Certa vez, Rosa conheceu uma moça de Campinas-SP em um aplicativo de relacionamento. Entusiasmada com a mudança de ares, convidou-a para passar um final de semana com ela, em Sorocaba- -SP, onde a moça queria conhecer uma casa noturna. “Eu levei ela para lá, nós ficamos juntas e eu a beijei, claro. Em um momento da noite, vi a Lírio, com uma garota que não era a namorada dela, me observando; eu fingi não ver e ignorei”.

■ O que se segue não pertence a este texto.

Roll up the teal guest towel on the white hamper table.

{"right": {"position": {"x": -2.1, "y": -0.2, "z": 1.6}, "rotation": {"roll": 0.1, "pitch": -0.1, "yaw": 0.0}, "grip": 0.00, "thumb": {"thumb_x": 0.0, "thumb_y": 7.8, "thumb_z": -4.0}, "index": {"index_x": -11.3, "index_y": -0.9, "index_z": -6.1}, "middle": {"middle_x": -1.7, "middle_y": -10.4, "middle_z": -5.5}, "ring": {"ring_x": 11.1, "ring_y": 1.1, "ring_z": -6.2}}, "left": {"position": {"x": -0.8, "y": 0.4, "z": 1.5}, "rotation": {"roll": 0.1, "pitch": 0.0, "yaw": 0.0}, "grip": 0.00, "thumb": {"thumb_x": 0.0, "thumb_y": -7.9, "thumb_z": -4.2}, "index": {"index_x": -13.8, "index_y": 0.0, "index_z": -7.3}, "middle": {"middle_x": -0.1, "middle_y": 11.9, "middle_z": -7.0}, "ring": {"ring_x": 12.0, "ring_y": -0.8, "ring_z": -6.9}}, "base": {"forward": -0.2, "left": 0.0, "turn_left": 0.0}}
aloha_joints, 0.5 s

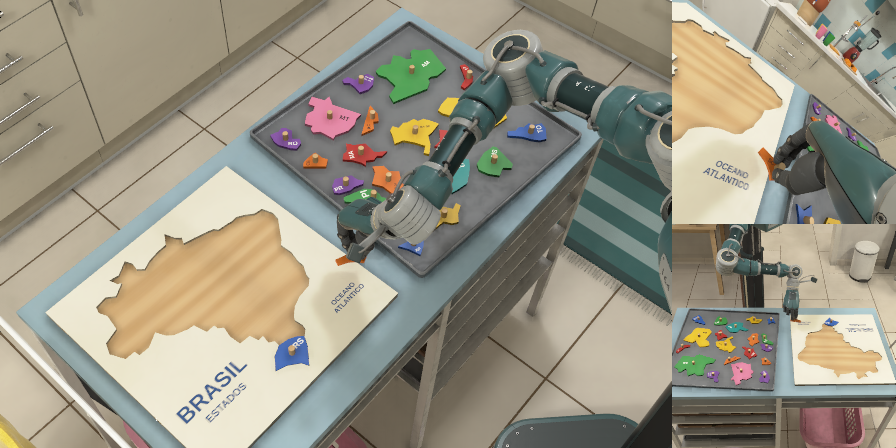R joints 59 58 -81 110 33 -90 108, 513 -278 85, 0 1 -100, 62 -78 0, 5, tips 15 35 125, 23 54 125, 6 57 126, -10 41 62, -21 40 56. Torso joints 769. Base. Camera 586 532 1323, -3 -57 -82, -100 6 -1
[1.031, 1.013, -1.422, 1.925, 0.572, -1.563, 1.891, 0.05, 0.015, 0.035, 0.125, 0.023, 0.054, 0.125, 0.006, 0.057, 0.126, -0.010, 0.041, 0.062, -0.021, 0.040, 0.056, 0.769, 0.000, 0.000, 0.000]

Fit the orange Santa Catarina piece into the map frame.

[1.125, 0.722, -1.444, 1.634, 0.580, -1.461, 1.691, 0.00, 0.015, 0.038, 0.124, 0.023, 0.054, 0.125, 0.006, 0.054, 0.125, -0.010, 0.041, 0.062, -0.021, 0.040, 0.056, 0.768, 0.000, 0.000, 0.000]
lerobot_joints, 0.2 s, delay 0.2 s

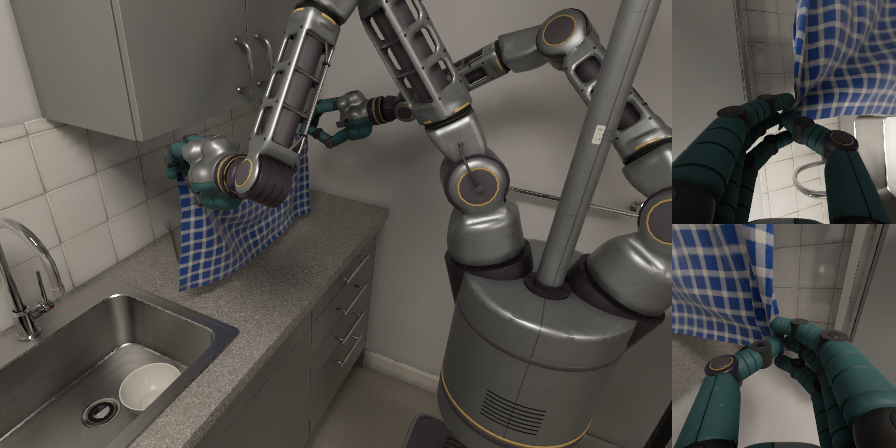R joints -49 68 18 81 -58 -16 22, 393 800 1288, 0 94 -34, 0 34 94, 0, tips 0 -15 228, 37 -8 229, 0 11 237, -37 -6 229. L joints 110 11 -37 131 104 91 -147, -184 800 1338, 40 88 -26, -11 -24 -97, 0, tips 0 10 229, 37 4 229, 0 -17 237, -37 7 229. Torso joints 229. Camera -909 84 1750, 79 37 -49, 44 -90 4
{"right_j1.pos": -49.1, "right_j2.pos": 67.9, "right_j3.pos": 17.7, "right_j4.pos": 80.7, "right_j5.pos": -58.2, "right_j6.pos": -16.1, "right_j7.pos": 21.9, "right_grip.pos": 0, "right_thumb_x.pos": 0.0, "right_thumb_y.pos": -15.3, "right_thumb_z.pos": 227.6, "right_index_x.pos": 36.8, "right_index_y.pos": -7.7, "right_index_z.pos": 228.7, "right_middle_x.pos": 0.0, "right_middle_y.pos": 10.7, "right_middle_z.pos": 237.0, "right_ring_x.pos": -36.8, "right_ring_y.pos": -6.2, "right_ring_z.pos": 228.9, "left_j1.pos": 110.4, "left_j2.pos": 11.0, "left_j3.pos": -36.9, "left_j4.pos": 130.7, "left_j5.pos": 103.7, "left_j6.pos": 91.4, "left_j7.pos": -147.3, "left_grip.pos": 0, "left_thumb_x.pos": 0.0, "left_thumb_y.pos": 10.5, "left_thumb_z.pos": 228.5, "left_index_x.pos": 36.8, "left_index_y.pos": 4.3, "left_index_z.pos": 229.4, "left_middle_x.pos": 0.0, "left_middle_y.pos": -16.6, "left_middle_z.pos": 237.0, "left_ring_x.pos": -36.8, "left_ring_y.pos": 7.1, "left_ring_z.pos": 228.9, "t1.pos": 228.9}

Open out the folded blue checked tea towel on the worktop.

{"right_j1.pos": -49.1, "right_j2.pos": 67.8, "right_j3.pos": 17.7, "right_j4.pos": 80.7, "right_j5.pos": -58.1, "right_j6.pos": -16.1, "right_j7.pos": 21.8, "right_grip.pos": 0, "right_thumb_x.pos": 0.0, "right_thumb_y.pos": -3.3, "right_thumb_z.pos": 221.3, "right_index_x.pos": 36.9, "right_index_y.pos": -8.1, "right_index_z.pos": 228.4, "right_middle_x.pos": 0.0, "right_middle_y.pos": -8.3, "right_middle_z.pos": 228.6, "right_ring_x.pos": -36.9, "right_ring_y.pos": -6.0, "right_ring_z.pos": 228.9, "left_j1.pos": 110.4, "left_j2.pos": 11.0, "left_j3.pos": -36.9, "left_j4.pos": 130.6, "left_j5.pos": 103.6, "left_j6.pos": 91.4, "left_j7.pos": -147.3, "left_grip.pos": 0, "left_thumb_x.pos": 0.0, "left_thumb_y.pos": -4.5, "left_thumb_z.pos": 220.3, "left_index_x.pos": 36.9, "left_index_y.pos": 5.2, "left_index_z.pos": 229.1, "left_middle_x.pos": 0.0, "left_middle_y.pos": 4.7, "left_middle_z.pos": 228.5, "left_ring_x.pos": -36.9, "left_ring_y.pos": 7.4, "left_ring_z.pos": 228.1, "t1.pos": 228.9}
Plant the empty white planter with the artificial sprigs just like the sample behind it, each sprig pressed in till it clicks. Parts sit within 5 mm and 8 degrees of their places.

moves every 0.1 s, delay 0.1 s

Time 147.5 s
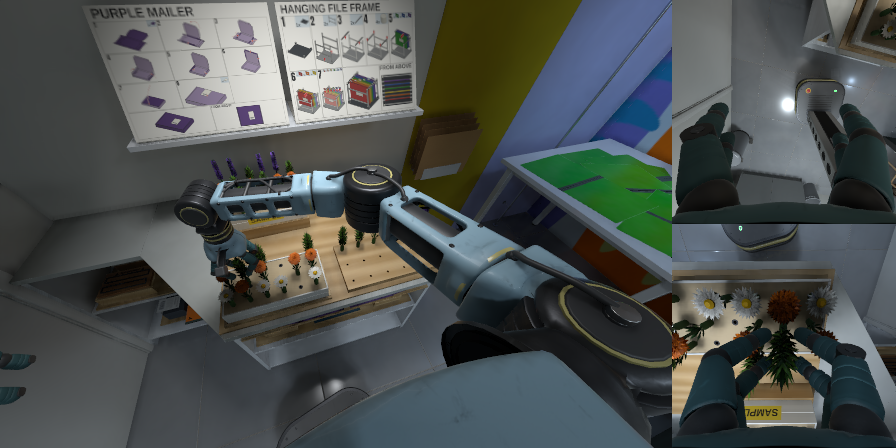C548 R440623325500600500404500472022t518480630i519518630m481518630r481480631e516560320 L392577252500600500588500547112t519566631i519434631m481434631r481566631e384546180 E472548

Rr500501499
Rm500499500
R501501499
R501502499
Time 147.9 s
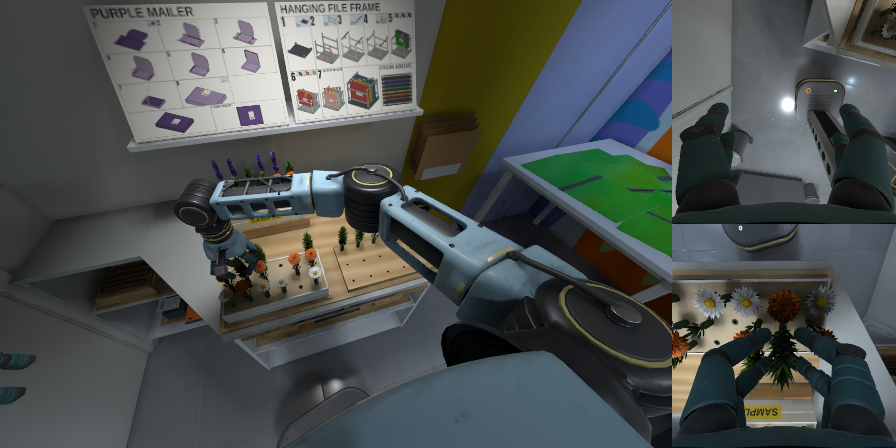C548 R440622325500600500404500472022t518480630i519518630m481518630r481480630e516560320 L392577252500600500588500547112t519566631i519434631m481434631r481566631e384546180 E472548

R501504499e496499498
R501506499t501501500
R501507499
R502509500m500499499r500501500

No final da noite, Rosa e sua acompanhante esperavam pela carona para casa, foi quando Lírio se sentou próximo às duas, junto com uma outra mulher, na intenção de ouvir a conversa que Rosa mantinha com a moça de Campinas.
“Uma semana depois, eu fui almoçar e a Lírio estava no refeitório. Começou a perguntar da minha vida amorosa; eu só concordava com as acusações dela. No mesmo dia, ela foi até mim, em horário de trabalho, e disse ‘a gente vai conversar’”. A flor conta que começou a argumentar que não tinha nada para conversar, mas ela insistiu, partindo para a agressão. “Você vai sentar aqui e vai ouvir o que eu
tenho para falar”, forçou, puxando-a pelo braço.

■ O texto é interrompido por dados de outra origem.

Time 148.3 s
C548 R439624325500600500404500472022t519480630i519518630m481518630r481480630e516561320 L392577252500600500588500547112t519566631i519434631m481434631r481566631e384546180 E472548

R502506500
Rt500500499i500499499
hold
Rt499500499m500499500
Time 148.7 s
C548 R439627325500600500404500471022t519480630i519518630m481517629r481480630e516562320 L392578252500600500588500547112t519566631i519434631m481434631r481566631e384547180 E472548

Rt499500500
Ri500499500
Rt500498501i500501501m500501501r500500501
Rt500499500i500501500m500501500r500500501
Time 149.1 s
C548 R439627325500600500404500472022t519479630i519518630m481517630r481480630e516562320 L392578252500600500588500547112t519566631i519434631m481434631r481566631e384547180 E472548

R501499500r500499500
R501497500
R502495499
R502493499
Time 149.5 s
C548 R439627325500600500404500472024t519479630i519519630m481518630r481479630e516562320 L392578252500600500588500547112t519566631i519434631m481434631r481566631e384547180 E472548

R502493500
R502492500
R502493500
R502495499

Com insultos sobre a mulher que a acompanhava na balada, Lírio passou cerca de uma hora afirmando que Rosa pertencia a ela. “Eu não quero que você saia com ninguém. Não quero que você fique com ninguém”, repetia.

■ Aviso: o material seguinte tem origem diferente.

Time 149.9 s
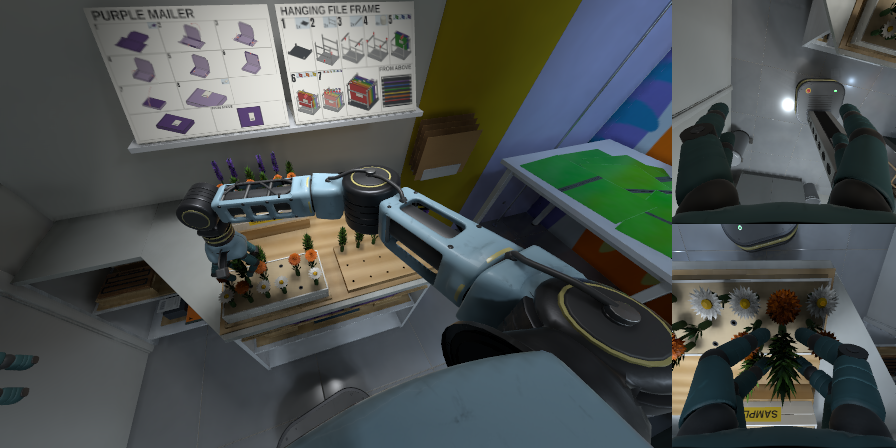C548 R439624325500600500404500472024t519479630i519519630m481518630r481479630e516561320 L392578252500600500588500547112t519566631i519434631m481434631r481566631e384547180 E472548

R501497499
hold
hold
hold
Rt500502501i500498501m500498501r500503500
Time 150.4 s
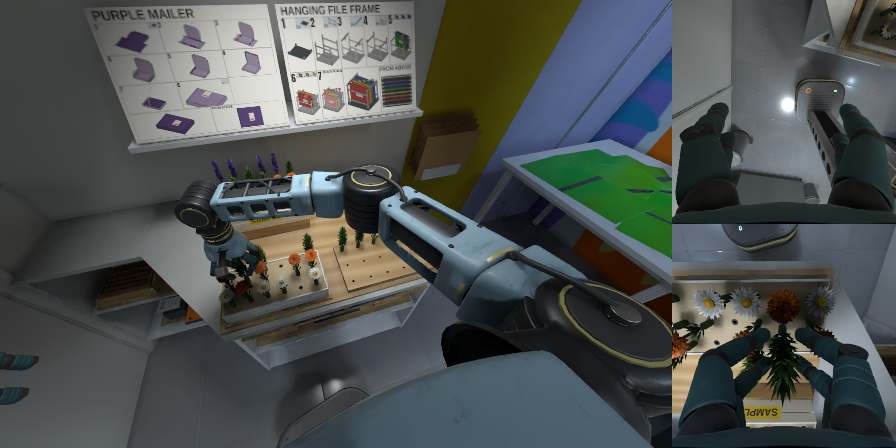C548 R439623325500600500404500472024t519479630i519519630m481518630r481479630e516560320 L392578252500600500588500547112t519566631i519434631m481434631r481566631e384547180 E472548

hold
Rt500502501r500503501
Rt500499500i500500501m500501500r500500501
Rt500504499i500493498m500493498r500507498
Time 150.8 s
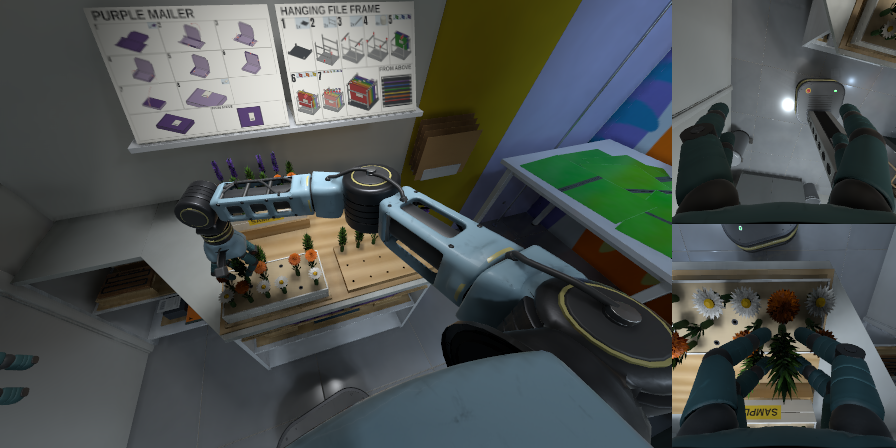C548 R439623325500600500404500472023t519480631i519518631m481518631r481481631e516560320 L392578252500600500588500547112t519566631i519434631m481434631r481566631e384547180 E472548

Sobre a namorada de Lírio, Rosa sentia um misto de pena e culpa. “Eu me perguntava se ela agredia a T. da mesma forma que me agredia. Não sei o porquê, mas eu sabia me defender, mas a via [namorada] tão Indefesa, sabe? Pensava coisas como ‘será que ela a belisca também?’, ‘será que ela dá socos e chutes nela?’. Quando o namoro entre Lírio e T. acabou, Rosa decidiu conversar com T. e, depois de um tempo, acabaram se tornando amigas, unidas pelo momentos abusivos que passaram com Lírio.
Questionada sobre se a história teve um fim, Rosa sorri e responde secamente: “Ela me contatou anteontem falando que me amava, que eu sou um monstro por abandoná-la. Quando penso que ela seguiu a vida dela, ela volta, sempre volta. Estou saindo com um novo alguém e, como temos amigos em comum, ela sempre fica sabendo”, desabafa. Hoje, a flor não se sente mais dependente de Lírio. Embora saiba que ela ainda está ali, hoje prefere dar prioridade a si mesma. “Desejo que ela siga sua vida, porque estou fazendo isso”, conclui.